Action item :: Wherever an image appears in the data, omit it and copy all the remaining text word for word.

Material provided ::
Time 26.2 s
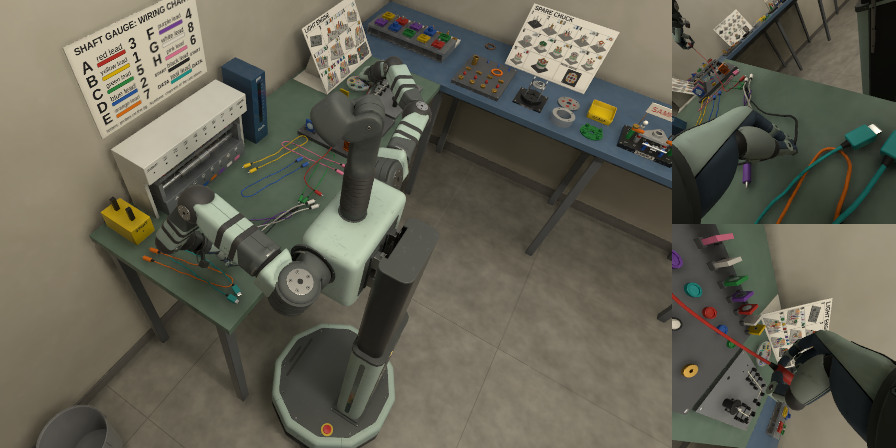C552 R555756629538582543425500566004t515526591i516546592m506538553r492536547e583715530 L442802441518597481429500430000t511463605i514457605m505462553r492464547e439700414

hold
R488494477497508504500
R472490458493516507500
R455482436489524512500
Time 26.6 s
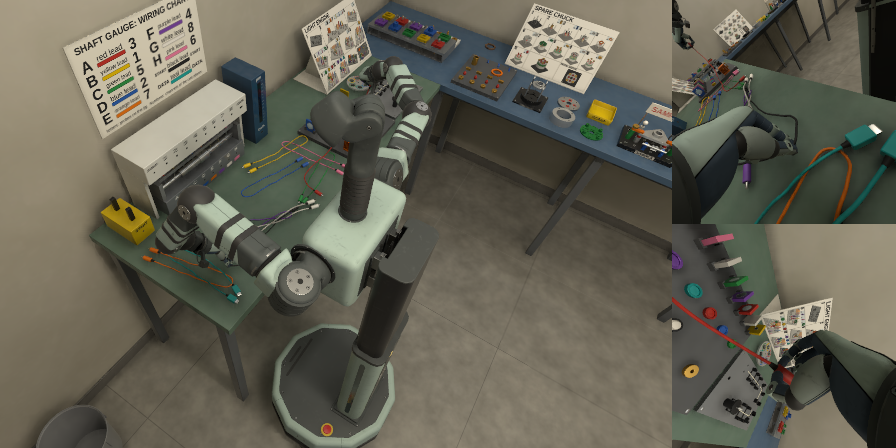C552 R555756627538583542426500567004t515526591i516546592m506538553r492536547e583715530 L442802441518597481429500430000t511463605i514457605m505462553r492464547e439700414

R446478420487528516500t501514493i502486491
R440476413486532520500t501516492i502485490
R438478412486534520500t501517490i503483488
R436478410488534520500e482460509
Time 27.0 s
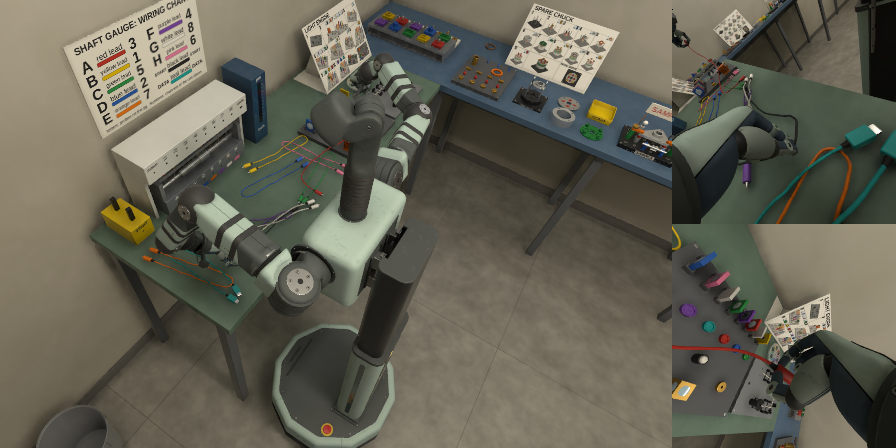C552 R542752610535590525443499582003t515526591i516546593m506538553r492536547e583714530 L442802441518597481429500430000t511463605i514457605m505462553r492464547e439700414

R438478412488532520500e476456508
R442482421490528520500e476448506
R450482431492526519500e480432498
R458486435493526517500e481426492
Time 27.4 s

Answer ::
Time 26.2 s
C552 R555756629538582543425500566004t515526591i516546592m506538553r492536547e583715530 L442802441518597481429500430000t511463605i514457605m505462553r492464547e439700414

hold
R488494477497508504500
R472490458493516507500
R455482436489524512500
Time 26.6 s
C552 R555756627538583542426500567004t515526591i516546592m506538553r492536547e583715530 L442802441518597481429500430000t511463605i514457605m505462553r492464547e439700414

R446478420487528516500t501514493i502486491
R440476413486532520500t501516492i502485490
R438478412486534520500t501517490i503483488
R436478410488534520500e482460509
Time 27.0 s
C552 R542752610535590525443499582003t515526591i516546593m506538553r492536547e583714530 L442802441518597481429500430000t511463605i514457605m505462553r492464547e439700414

R438478412488532520500e476456508
R442482421490528520500e476448506
R450482431492526519500e480432498
R458486435493526517500e481426492
Time 27.4 s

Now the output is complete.